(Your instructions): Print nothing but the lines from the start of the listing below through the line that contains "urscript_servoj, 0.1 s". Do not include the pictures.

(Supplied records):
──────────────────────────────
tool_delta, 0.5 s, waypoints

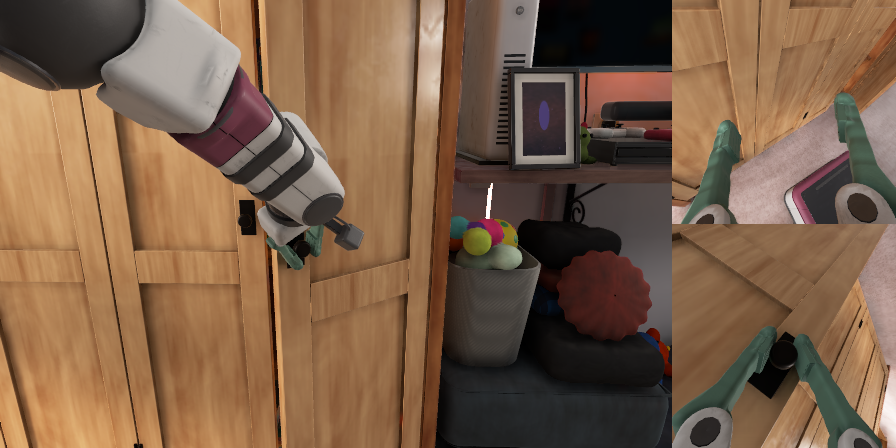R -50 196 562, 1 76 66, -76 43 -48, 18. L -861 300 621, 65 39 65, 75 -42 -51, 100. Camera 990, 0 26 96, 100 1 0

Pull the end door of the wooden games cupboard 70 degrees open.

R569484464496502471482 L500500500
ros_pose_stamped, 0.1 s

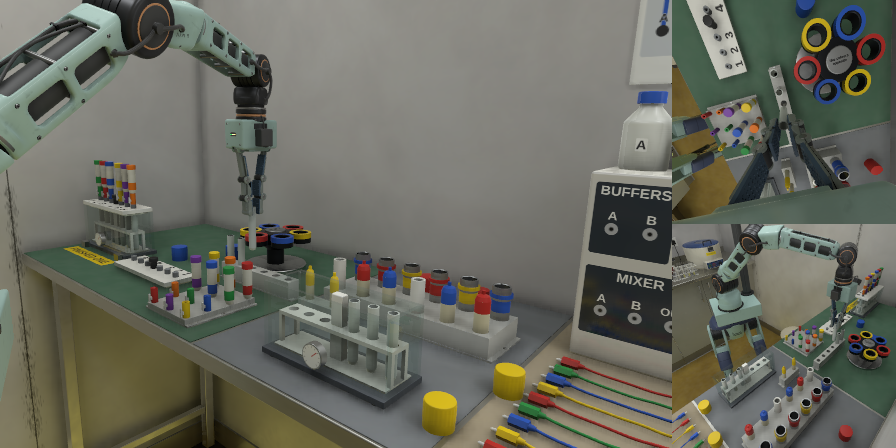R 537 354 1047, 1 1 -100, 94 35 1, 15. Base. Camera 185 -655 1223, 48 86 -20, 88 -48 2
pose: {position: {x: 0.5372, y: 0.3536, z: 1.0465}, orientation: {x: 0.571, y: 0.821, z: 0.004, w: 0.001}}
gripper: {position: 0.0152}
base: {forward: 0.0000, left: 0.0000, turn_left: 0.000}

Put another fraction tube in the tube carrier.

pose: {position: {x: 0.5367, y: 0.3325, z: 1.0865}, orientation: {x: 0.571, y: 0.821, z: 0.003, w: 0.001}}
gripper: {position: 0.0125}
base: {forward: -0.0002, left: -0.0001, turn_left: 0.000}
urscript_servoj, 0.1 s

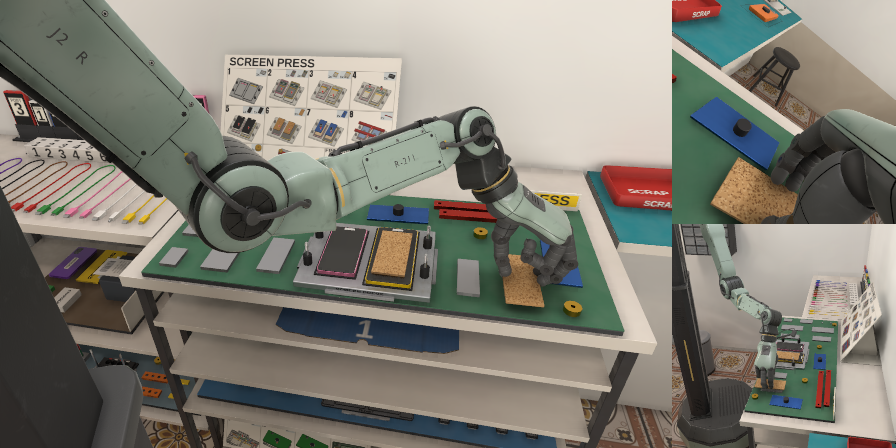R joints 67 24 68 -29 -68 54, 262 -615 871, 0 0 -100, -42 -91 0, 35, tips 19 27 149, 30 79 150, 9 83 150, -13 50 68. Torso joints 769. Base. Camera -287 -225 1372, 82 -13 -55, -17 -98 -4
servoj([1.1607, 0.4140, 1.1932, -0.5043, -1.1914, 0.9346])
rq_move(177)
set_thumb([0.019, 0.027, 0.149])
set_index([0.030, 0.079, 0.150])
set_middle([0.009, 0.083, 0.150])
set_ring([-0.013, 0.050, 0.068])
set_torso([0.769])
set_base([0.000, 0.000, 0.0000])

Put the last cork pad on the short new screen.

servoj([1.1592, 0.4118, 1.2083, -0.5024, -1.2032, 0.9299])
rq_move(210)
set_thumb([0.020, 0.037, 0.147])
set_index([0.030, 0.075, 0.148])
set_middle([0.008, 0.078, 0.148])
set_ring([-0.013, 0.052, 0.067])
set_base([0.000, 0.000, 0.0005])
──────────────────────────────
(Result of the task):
tool_delta, 0.5 s, waypoints

R -50 196 562, 1 76 66, -76 43 -48, 18. L -861 300 621, 65 39 65, 75 -42 -51, 100. Camera 990, 0 26 96, 100 1 0

Pull the end door of the wooden games cupboard 70 degrees open.

R569484464496502471482 L500500500
ros_pose_stamped, 0.1 s

R 537 354 1047, 1 1 -100, 94 35 1, 15. Base. Camera 185 -655 1223, 48 86 -20, 88 -48 2
pose: {position: {x: 0.5372, y: 0.3536, z: 1.0465}, orientation: {x: 0.571, y: 0.821, z: 0.004, w: 0.001}}
gripper: {position: 0.0152}
base: {forward: 0.0000, left: 0.0000, turn_left: 0.000}

Put another fraction tube in the tube carrier.

pose: {position: {x: 0.5367, y: 0.3325, z: 1.0865}, orientation: {x: 0.571, y: 0.821, z: 0.003, w: 0.001}}
gripper: {position: 0.0125}
base: {forward: -0.0002, left: -0.0001, turn_left: 0.000}
urscript_servoj, 0.1 s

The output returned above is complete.